Caen’dan sonra 500 km uzaklıkdaki Lille şehrine gittik. Burada ise Zeki abi kendi evinin atölye kısmını güzel ve büyük bir dershaneye çevirmiş. Lille şehri Fransa’nın büyük şehirlerinden birisi ve 7000  ile 10000 arası kadar Türk yaşıyor. Burası Fransa’daki hizmetin en yeni olduğu yer diyebiliriz. 10-15 kişi cemaati var ve cemaat çok yeni, Risale-i Nuru yeni tanımışlar. Burada haftalık dersler oluyor. Lille; Belçika ile sınır olduğu için Gent, Brüksel Liech, Antwerpen gibi şehirlere derse gidiliyor. Lille’de ise üç büyük üniversite bulunuyor ve buradaki Zeki abi bütün abilere selam ediyor ve dua istiyor. Lille’ye yakın St – Quentin var. Ramazan abi orada ev dersleri yapıyor inşallah Fransa’daki dokuzuncu dershaneyide orada açmak istiyorlar

Lille den sonra Belçika’nın Brüksel şehrine geçtik.

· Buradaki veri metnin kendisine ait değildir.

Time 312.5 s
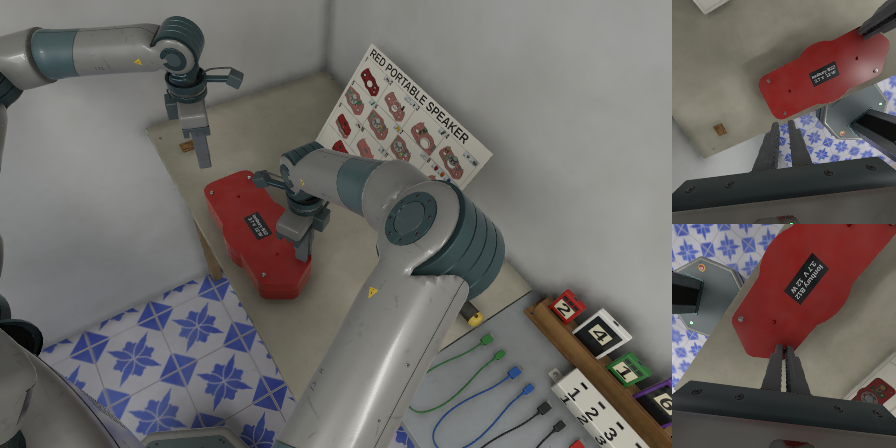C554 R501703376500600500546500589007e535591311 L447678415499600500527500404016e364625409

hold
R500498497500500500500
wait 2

Oradaki ağabeylerle meşveret oldu. Brüksel’den Gent’e gittik. Gent’te Hamdi abi evinin bir katını dershane yapmış. Faalâne güzel dersler oluyor.

Fransa nın genel yapısına baktığımız zaman on milyondan fazla müslümanın ve bir milyon türkün yaşadığı, hizmetlerin çok yeni başladığı ve ciddi bir ilgi ve alakaya muhtaç olduğu ve her müsait kişinin bu noktada desteğine ihtiyaç duyulduğunu müşahede ettik. Şuan Fransa’da  toplam 8 dershane Belçika’da 3 dershane var.  İnşallah zamanla oralardaki kardeşlerin ve bizim gayretimizle bu sayının artacağını ümit ve dua ediyoruz .

Fransa ve Belçika’daki  ağabeylerin  isteği ise Isparta’dan vakıf ağabeylerin, yeşil pasaportlu ağabeylerin ve durumu müsait olan ağabeylerin oradaki  tatillerde gelmesi ve cemaatle hususi alakadar olması, okuma programlarına katılması ve programlar düzenlenmesi ve mümkünse müsait ağabeylerin bir kaç ay kalması. Bu  faaliyetler oralarda hizmete ve Fransa Nur Talebelerinde şevke medar olacaktır inşaallah.